首先进行参数的解读,相比于其他软件,我觉得这款软件比较好理解,也容易上手。
这里的.mao文件尤为重要,较为简单的方法是拿到windows下去设置,具体请看组学大讲堂的这篇推送。
https://www.omicsclass.com/article/568

版本信息

MEGA version 10.1.8
For 64-bit Linux
Build 10200331

Usage: megacc -a /pathTo/analysisFile.mao -d /pathTo/dataFile.meg [-t /pathTo/treeFile.nwk][OPTIONS]

参数解读

   -a --analysisOptions
MEGA Analysis Options File     *required*
       Specify the full path to the Mega Analysis Options (.mao) file. 
       This file tells MEGA-CC which analysis to perform as well as which options to use
#校准文件
   -c --calibration
 Calibration file *optional*
       Specify the full path to a calibration file that you wish to use. The calibration 
       file is used to provide calibration data for tree timing methods. 
   -ca --concatenate-alignments
       Command to concatenate multiple sequence alignments into a single sequence alignment file
       The files to be concatenated should either be located in a directory specified by the -d option
       or the -l option can be used to specify the files to concatenate via a text file that has the
       full path to each file on a separate line
   -d --data 
       Data File         *required*
       Specify the full  or relative path to the data file you wish to 
       analyze.  MEGA (.meg), and Fasta files are supported for 
       all analyses. For distance matrices the MEGA (.meg) format is required.
   -f --format *applies to sequence alignment only*
       Export format for sequence alignment
       Sequence alignments can be exported in either the native .meg
       or FASTA format.
       Format values:
         MEGA
         Fasta
   -g --groups 
       Groups file *optional*
       Specify the full path to the groups file that you wish to use. This file organizes 
       taxa into groups where each line in the file is a key value pair of the form 
             taxonName=groupName 
       Group information is used for certain analyses, for instance, specifying which taxon/taxa 
       comprise the outgroup for the timetree analysis 

   -gs --gap-symbol
       The character that represents indels in the sequence data file that is being analyzed
       If this is provided, it will override the value that is provided in the .mao file

   -h --help 
       Help
       Prints this help file document

   -is --identical-base-symbol
       The character that represents identical bases in the sequence data file that is being analyzed
       If this is provided, it will override the value that is provided in the .mao file
#如果有多个单序列文件的话,需要加这个选项。
   -l --list
       Input File List
       Specifies a text file which has a list of input data files to be analyzed.  This option can be  used
       instead of -d or -t to specify input data, in which case, the same analysis will be performed on all
       input files listed in the text file and each output results files will be named using  the  name  of
       its corresponding input file.  The indicated text file must be formatted such that each line has the
       full path to the sequence data file to be used and if a tree file is also provided it is on the same
       line but separated by a two pipe characters (e.g. || ).  See EXAMPLES and LIST FORMAT below.

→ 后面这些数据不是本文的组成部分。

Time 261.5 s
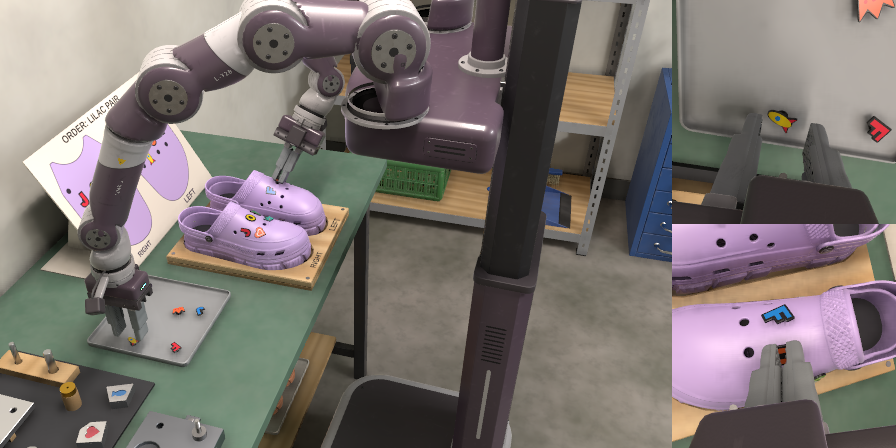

   -ms --missing-base-symbol
       The character that represents missing bases in the sequence data file that is being analyzed
       If this is provided, it will override the value that is provided in the .mao file

   -n --noSummary: Do not write out the analysis summary file
       By default a file that gives an analysis summary is written.
       This option suppresses the export of that file. However, if any important messages are generated by the application, they will be written to this file regardless.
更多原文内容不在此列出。